PENINSULA — Community Watch/Neighborhood Watch is looking for a few good neighbors.

The program has been revamped on the Long Beach Peninsula in the last year and now leaders are seeking to broaden its scope while introducing new signs.

But the main priority is seeking people to sign up and learn about the program.

“It’s neighbors helping neighbors,” said Rebecca Schabel of Long Beach, one of a trio of supporters promoting the concept at a recent safety fair in Long Beach.

Pam Graham, of Ocean Park, said its approach is simple. “People watch for crimes and tell the sheriff, especially in the areas where there is more criminal activity,” she said.

People who sign up to be a part of the watch program receive tips on how best to spot potentially suspicious or criminal activity, and learn what to report to the Pacific County Sheriff’s Office or Long Beach Police Department.

Jay Graham joins his wife Pam in supporting the program.

“A large problem here in Ocean Park is the fact that a good 50 percent of the population are part-timers who come here in the summer, or Spring Break, then we don’t see them for the rest of the year,” he said. “We try to look at their property.”

The concept has existed in Pacific County for years, but was boosted last year when then-Sheriff Scott Johnson appointed Howard Chang as volunteer program coordinator. His work continues under the new sheriff, Robin Souvenir.

Chang moved to the Peninsula about five years ago from the Seattle area after a career in information technology with a burgeoning interest in security.

That aspect — helping others learn ways to make their homes more secure — has become a key element of Community Watch/Neighborhood Watch efforts in the past year.

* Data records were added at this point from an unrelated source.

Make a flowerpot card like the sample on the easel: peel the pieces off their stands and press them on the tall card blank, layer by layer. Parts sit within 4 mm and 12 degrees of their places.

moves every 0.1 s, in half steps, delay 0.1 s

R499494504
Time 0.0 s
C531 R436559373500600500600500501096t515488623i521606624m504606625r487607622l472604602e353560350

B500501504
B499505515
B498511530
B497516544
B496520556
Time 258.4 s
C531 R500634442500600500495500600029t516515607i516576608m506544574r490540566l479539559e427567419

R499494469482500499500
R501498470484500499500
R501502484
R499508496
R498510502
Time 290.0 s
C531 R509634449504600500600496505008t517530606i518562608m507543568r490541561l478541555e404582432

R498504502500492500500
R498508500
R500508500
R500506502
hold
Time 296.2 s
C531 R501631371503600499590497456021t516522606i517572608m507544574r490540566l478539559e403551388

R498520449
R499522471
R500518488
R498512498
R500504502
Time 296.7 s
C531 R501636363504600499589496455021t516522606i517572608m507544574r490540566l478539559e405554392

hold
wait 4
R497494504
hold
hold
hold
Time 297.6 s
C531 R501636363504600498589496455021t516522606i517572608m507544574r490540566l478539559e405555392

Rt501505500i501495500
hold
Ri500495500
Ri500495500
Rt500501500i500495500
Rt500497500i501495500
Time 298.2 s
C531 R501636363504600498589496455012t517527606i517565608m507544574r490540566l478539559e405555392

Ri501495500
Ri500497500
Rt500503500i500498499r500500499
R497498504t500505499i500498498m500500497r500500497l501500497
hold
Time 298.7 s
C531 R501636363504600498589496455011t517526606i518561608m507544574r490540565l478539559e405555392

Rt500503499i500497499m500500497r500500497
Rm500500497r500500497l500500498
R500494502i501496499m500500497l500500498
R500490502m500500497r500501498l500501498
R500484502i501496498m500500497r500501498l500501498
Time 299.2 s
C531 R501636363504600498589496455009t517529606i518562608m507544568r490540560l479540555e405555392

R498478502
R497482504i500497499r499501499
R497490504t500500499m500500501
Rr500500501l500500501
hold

People who sign up for membership, which is free, receive information on crime trends and security advice, plus tips on how to help. They also are invited to members-only meetings at which key concerns are addressed.

As summed up on the program’s link on the sheriff’s office website, “the focus is on observation and awareness, while avoiding putting yourself at risk.”

Chang said volunteers learn observation skills to become the “eyes and ears of law enforcement,” while getting to know their neighbors better.

That often means they are able to recognize someone who does not belong in an area.

About 200 people have signed up; the majority so far are in Ocean Park, whose residents have expressed considerable concerns about drug-related crimes and illegal dumping around their neighborhoods.

Jay Graham said help is always needed in Ocean Park.

“The plan is to expand efforts as much as possible, getting individual members in out-of-the-way neighborhoods — that’s where we lack coverage,” he said.

While encouraging broader active involvement in the northern part of the Peninsula, the intent of the group’s leaders is to spur awareness and interest throughout the southern communities, including Ilwaco and Chinook.

“There is no minimum requirement to join and you don’t have to come to meetings,” Chang said. “You get out of it what you put into it.”

Watch signs are designed to be a deterrent to thieves. The old format had a familiar blue background with an eye logo. New ones being distributed have been funded by Rotarians.

“Watch members are grateful to the Rotary Club of Southwest Peninsula County Peninsula for their generous donation to our signage,” Chang said.

He said a goal is to address other issues, too.

“The program will eventually broaden beyond crime prevention to include other programs important to the community, such as emergency planning,” he said.